В купе влетел капитан Рыжов. Влетел, пританцовывая. Взмокший, с дубинкой в руке.

– Ну, дурдом, сейчас начнётся, – хладнокровно сообщил он, – но у нас ещё есть шанс! Ты не лезь, я сам! Меня они знают. Очень хорошо – с плохой стороны. Собаки…

И он бросился по вагону. Его голос был гулким, как шаги конвоя в коридорах тюрьмы, как шаги Командора…

– Молчать, шпана! – с весёлой злостью кричал он. – Ты? А может быть, ты! Кто хочет высказаться? Не вижу желающих… Педрилы несчастные!

И минут через десять, показавшихся вечностью, он снова оказался рядом с Горевым. Он притащил с собой Француза волоком… «Фамилия у него смешная, – вспомнил Горев, – Монзиков». Рыжов был страшен. Он, ухватив левой рукой Француза за шиворот, правой молотил того по печени. Француз бессмысленно улыбался, бормотал невнятное: «Бог – не фраер, начальник…» – и пытался голосить, как торговка базарная…

– На! – и Рыжов толкнул Француза к Гореву, – держи его, бей!

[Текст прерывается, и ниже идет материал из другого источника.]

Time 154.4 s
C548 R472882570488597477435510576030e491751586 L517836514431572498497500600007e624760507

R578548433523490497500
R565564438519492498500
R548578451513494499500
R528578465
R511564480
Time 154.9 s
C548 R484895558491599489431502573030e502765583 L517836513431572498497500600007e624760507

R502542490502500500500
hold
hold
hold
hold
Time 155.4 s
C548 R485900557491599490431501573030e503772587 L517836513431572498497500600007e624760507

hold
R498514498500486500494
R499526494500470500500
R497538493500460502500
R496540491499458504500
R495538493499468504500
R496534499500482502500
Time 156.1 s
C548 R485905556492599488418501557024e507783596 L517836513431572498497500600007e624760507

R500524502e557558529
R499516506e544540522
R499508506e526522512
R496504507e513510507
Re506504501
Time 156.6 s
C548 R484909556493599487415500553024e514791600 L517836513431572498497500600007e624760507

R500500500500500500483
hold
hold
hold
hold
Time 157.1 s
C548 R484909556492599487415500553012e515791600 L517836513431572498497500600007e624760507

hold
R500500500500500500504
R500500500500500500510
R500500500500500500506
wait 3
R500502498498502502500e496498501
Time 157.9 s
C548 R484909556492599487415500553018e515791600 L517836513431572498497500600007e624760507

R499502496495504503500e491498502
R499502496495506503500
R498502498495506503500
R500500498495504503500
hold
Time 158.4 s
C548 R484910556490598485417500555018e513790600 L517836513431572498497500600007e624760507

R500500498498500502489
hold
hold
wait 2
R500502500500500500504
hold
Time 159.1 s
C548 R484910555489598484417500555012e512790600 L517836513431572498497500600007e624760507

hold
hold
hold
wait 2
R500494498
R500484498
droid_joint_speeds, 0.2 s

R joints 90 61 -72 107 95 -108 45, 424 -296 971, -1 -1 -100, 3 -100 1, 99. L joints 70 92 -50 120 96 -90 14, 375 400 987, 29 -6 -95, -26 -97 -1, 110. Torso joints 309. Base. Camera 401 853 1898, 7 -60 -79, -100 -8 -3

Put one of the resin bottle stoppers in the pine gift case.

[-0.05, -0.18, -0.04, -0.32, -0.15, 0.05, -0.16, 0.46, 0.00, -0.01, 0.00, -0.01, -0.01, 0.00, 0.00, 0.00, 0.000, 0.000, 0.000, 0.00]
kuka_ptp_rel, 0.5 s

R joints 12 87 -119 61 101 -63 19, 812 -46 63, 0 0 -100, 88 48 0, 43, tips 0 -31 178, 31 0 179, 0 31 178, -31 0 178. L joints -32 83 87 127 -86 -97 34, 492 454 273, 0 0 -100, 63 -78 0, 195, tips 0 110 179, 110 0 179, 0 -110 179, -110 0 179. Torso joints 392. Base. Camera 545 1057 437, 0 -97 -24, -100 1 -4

И он, сжавшись в тугой комок, двинулся вновь по вагону. Без тормозов… Горев поймал Француза, как подушку, – бросались, вот так же, когда-то в детстве – и встряхнув его, словно не по-настоящему всё, понарошку, ударил локтем по переносице. Француз завизжал, как поросёнок. И страх отступил. Он ударил ещё раз и ещё… И что-то заговорил, завыл… Первобытная ярость жгла его сердце, и душа замерла, онемела, таким холодом повеяло на неё – смертельным, арктическим – из бездны, о существовании которой он и не подозревал в себе…

Голова Француза моталась, как неваляшка. Он был в отрубе, в состоянии грогги, и выпал в осадок… Остановил Горева всё тот же Рыжов.

– Всё, отбой, – лицо капитана расплывалось в какой-то блин, не разберёшь ничего. – А где Егоров, где это говно? Куда он делся? Да оставь ты его! Тоже мне – человек без комплексов, убьёшь ведь… На вот, выпей!

Горев бросил Француза, и тот, давно уже в отключке, рухнул на пол. А Рыжов, вытащив из-за пазухи пузырь водки, щедрой рукой налил Гореву целый стакан. Опустошение. Безоблачное молчание. Сияющие вершины. У Горева перехватило горло. Он вспомнил изумлённые глаза Монзикова. Пелена, пепел… Мальчик с собакой. Тихий снежок, острый коготок… Того айзера – в одном сапоге, на теплотрассе, вниз головой. Отупение, полный бред… «Не пропадай», – тихий свет маминой улыбки. За окном громыхал встречный, грохочущий мрак, почти истерика… Что же это, Боже? Шизуха… Всё говно, кроме мочи?.. И Горев, потирая разбитые в кровь костяшки пальцев, медленно потянулся к стакану. Монзиков валялся на полу, пуская кровавые пузыри… Тряпка, ветошка, ненужный хлам…

Сквозь мутную влагу и грязное стекло Гореву улыбался – ласково и понимающе – капитан Рыжов. Его глаза, две грязные лужицы, затянутые льдом, а там, на этом самом дне… «Что ж, каждый ангел ужасен», – словно током ударила, опрокинула Горева совершенно безумная мысль. И он засмеялся, внезапно успокоившись и уже выискивая, чем бы таким ему закусить…

Горев открыл глаза. Сон, всего лишь сон… Сон ли после кошмара?.. А может – вместо него? За окном топорщился лес. Егоров читал газету. И было слышно, как там, среди хаоса разговоров, о чём-то твердит Француз, властно покрикивая на своих незадачливых собеседников… Оклемался, или?.. И откуда-то выплыл Глеб-финикиец, урод, из подсознания, и угнездилась в душе назойливая уверенность в бесконечности подобного рода преображений.